External Dependencies

Required APIs

  • OpenAI API: For generating text embeddings
    • Model: text-embedding-ada-002
    • Dimensions: 1536
    • Required for core functionality

Required Services

  • Replit Object Storage: For data persistence across deployments
  • Replit Secrets: For secure credential management

Required Environment Variables

  • OPENAI_API_KEY: OpenAI API access key
  • VKB_API_KEY: Custom API key for application access
  • SESSION_SECRET: Secret for session encryption
  • BASIC_AUTH_USERNAME: Web interface username
  • BASIC_AUTH_PASSWORD: Web interface password

Deployment Strategy

Replit Deployment Architecture

The application is designed specifically for Replit's deployment environment:

  1. Development Environment: Full features with file logging
  2. Production Environment: Streamlined with console logging only
  3. Automatic Scaling: Gunicorn handles concurrent requests
  4. Health Monitoring: Built-in health check endpoints

Data Persistence Strategy

Critical design decision: Data must survive Replit deployments and restarts.
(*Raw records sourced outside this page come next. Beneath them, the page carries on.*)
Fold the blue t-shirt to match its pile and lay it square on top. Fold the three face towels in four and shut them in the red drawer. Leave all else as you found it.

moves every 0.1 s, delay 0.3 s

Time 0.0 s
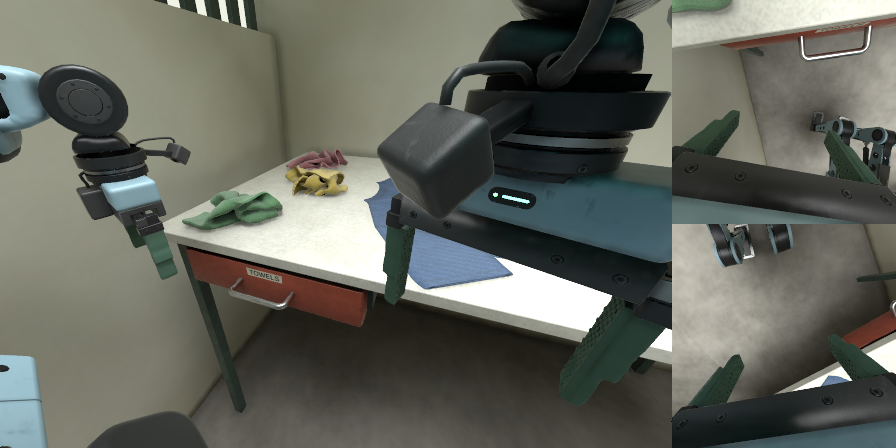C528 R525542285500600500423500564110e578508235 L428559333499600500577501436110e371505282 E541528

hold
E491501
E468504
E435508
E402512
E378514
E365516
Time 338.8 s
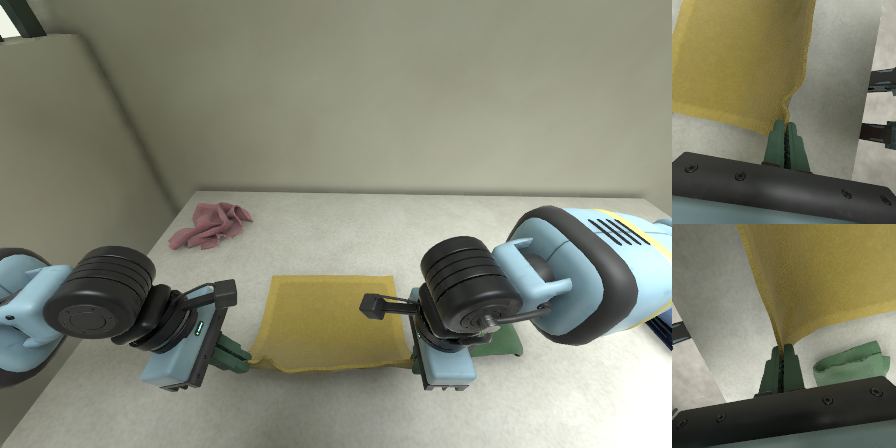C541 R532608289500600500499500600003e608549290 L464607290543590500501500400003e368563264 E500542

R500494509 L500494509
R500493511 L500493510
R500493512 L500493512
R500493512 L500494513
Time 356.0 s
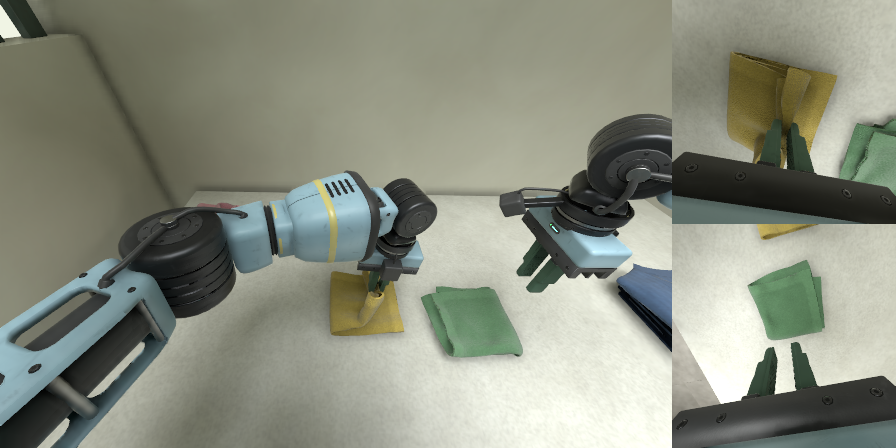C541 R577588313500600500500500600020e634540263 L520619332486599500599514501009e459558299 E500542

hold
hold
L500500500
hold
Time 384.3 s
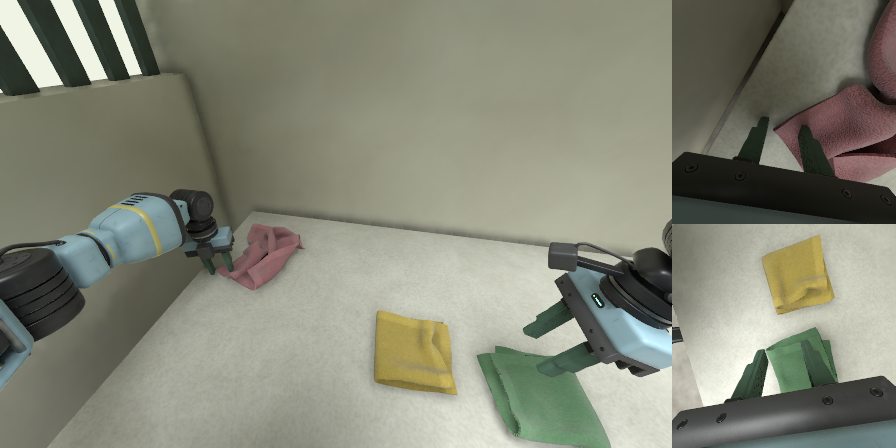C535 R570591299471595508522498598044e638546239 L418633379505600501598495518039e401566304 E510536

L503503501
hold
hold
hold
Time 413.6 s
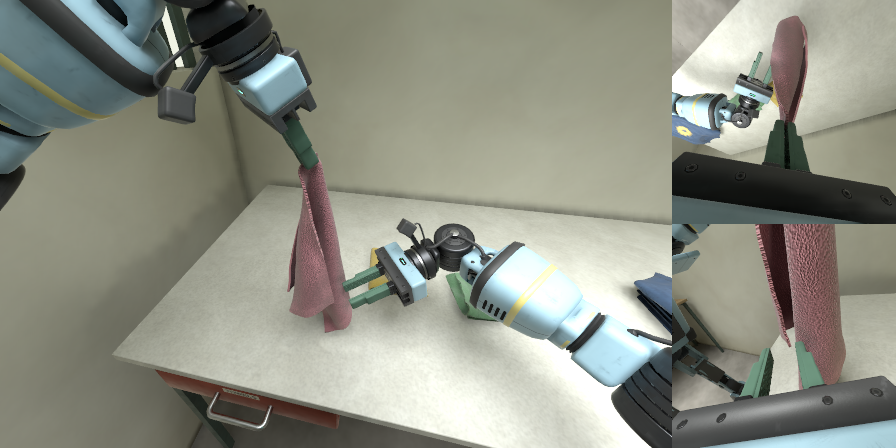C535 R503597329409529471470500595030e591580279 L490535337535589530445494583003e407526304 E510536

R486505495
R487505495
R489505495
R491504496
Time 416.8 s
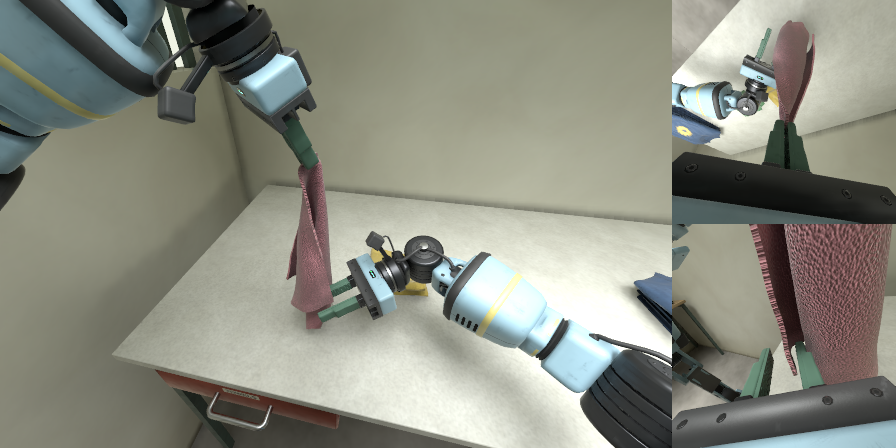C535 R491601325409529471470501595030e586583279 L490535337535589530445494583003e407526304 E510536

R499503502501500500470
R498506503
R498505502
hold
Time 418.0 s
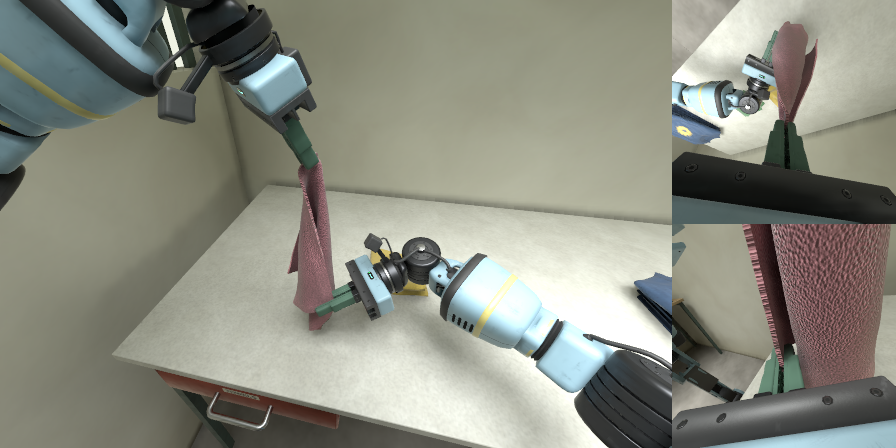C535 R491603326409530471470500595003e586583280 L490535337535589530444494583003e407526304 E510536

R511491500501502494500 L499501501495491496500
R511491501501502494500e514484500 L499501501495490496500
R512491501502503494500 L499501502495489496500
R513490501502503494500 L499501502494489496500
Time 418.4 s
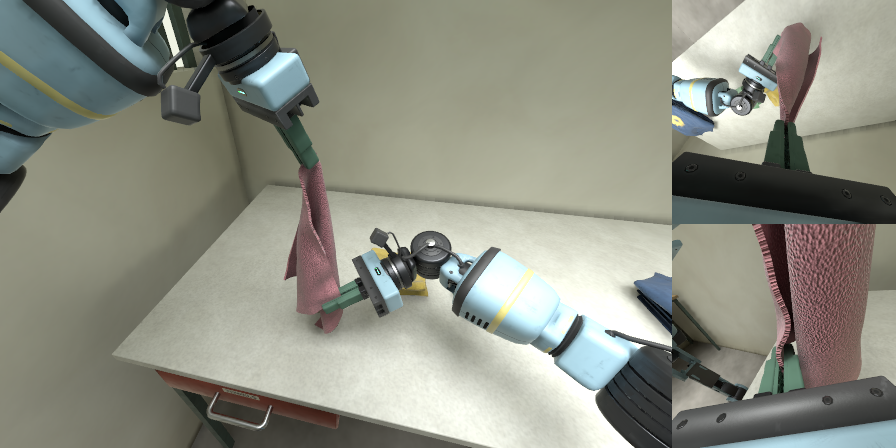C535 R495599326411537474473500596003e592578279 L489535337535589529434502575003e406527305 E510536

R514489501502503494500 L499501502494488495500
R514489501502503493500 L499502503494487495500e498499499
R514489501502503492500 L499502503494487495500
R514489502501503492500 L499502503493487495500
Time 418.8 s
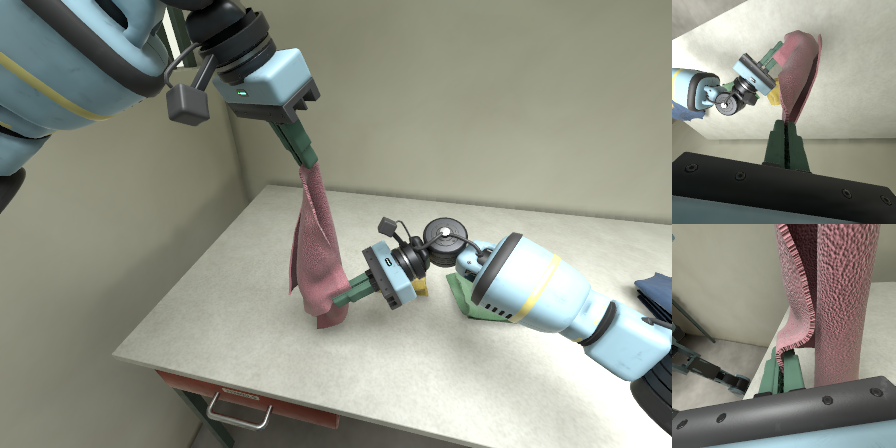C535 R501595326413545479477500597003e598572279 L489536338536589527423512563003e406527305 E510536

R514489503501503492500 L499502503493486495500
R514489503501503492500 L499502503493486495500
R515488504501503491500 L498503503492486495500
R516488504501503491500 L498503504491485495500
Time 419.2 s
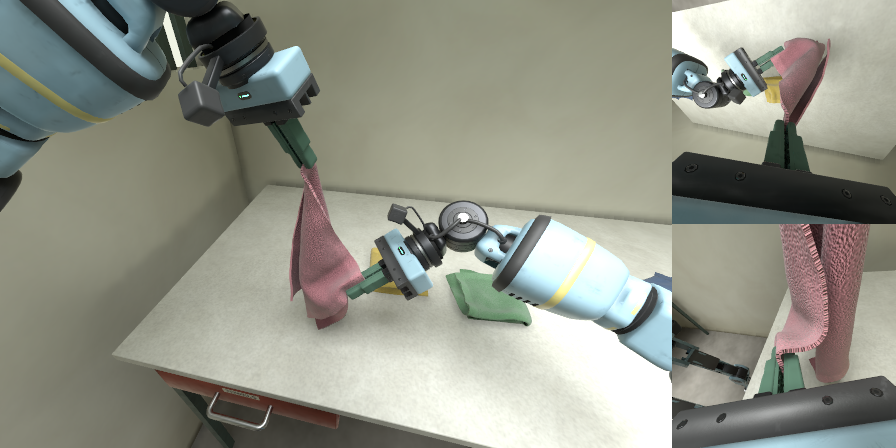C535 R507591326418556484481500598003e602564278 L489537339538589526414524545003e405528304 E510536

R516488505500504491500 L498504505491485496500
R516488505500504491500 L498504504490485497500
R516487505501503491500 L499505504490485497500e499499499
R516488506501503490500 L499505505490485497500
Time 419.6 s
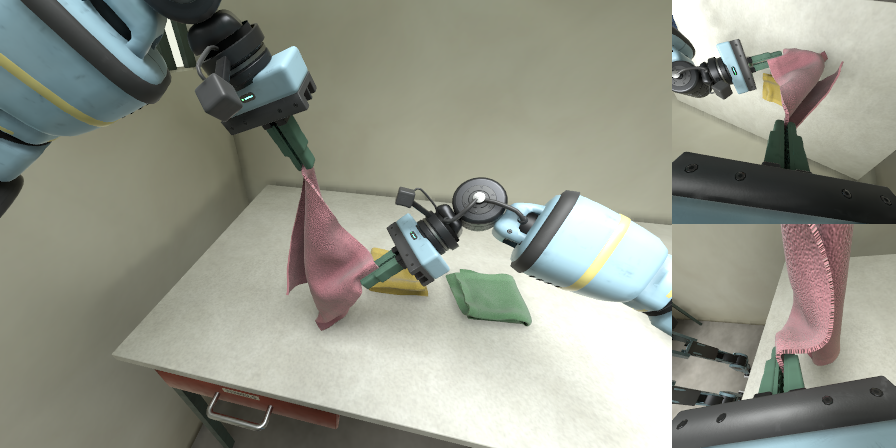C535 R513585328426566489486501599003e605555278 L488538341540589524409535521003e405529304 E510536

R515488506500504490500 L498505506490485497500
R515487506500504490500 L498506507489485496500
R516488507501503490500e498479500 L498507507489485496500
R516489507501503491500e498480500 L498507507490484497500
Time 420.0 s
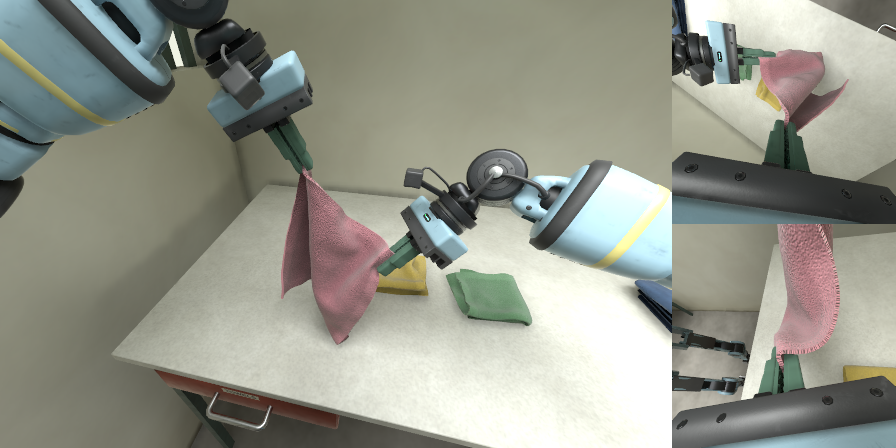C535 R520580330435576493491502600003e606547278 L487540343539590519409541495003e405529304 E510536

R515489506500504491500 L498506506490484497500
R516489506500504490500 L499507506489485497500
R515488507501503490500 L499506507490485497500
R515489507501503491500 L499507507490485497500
Solution Chosen: Multi-layer persistence approach

  • Primary Storage: /home/runner/data/chromadb (guaranteed persistent)
  • Backup Storage: Replit Object Storage (cloud persistence)
  • Auto-Recovery: Restore from cloud on startup if local data missing

Alternatives Considered:

  • Local-only storage (rejected due to Replit restart behavior)
  • Cloud-only storage (rejected due to latency concerns)

Security Architecture

  • Authentication: Multi-method auth (Basic Auth + API keys)
  • Privacy Protection: Comprehensive PII filtering throughout system
  • Secure Defaults: Safe configuration for production deployment
  • Credential Management: Environment variable-based secrets

Performance Optimizations

  • Memory Management: Aggressive garbage collection for large PDFs
  • Chunking Strategy: Optimal 500-token chunks for embedding efficiency
  • Backup Rotation: Limited backup history to prevent storage overflow
  • Query Caching: ChromaDB handles vector similarity caching

The system prioritizes reliability, security, and ease of deployment while maintaining high performance for document processing and search operations.